Geçirdiği kötü dönemi, boşlukta kalma hissini, yalnızlığı ve bölüm sonu canavarı olan donanımlı karakteri geçerek özgürlüğüne kavuşur. Özgürlüğüne kavuşan karakter artık yeni bağlantılar kurmak için girişimlerde bulunur ve yeniden sağa kaydırmalara başlar. Üstelik öz güveni ve cesaretini kazandığı için bu sefer daha seçici olacağına inanıp yine kendi hayallerinin peşinden gider.

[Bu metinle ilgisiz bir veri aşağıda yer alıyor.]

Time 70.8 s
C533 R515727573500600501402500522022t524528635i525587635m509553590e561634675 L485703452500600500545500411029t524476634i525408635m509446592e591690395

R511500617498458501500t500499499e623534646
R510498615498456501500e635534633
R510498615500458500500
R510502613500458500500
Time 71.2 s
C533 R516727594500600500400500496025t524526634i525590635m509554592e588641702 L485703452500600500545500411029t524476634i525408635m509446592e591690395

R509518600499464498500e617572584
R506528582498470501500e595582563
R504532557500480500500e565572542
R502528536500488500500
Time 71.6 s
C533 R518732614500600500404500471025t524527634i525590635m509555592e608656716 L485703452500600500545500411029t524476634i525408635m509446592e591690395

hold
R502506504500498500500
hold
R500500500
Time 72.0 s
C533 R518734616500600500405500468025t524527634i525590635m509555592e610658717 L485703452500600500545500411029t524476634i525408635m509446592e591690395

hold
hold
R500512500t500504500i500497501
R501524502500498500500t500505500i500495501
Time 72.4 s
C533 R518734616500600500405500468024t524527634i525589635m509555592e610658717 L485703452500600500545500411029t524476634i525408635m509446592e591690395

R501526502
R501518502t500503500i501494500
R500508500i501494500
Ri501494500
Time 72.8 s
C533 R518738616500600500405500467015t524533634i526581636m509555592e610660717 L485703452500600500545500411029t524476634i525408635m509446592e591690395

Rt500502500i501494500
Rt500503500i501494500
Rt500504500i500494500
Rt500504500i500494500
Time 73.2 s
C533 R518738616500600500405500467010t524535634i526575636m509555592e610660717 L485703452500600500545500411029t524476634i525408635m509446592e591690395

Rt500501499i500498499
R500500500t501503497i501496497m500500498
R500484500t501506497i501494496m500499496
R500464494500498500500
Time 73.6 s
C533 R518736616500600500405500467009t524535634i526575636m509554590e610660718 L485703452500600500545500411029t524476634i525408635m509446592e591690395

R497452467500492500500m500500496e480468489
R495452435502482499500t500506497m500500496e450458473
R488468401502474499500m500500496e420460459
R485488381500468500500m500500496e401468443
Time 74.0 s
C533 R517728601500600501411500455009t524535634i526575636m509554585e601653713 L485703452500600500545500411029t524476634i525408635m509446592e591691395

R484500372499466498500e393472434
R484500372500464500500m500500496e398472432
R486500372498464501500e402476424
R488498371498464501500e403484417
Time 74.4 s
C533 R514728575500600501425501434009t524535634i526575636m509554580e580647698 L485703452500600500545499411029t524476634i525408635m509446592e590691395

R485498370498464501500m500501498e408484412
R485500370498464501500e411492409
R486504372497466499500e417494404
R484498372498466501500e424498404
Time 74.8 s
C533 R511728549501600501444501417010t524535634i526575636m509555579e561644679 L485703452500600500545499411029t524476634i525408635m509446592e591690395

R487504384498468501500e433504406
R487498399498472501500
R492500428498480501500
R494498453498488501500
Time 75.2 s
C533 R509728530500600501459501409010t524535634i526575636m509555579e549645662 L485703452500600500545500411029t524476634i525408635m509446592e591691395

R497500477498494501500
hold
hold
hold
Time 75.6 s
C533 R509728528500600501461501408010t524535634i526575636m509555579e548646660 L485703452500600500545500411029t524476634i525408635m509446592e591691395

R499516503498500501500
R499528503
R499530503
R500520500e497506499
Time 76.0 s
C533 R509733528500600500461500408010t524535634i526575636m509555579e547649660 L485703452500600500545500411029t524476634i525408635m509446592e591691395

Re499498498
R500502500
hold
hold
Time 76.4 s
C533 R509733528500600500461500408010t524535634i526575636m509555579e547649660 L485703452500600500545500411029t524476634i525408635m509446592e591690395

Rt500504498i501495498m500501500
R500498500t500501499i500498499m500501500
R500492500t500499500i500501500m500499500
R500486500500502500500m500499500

Amacına ulaşamayan ve terk edilen donanımlı karakterse şuursuzca sağa kaydırmaya devam eder.

Sosyal karakter ve gerçek karakterin aynı olması bu bakımdan önemlidir. Oluşturduğunuz karakter sizden ne kadar farklıysa olası zor süreçlerde sizden kopup gitmesi o kadar kolay olur. Sosyal karakteriniz sizi terk edip hayatına devam ederse boşluğa düşüşünüz çok çabuk olur. O yüzden hangi platformda olursak olalım ya da hangi karakterde olursak olalım, “Ya göründüğümüz gibi ya da olduğumuz gibi görünmeye özen gösterelim.”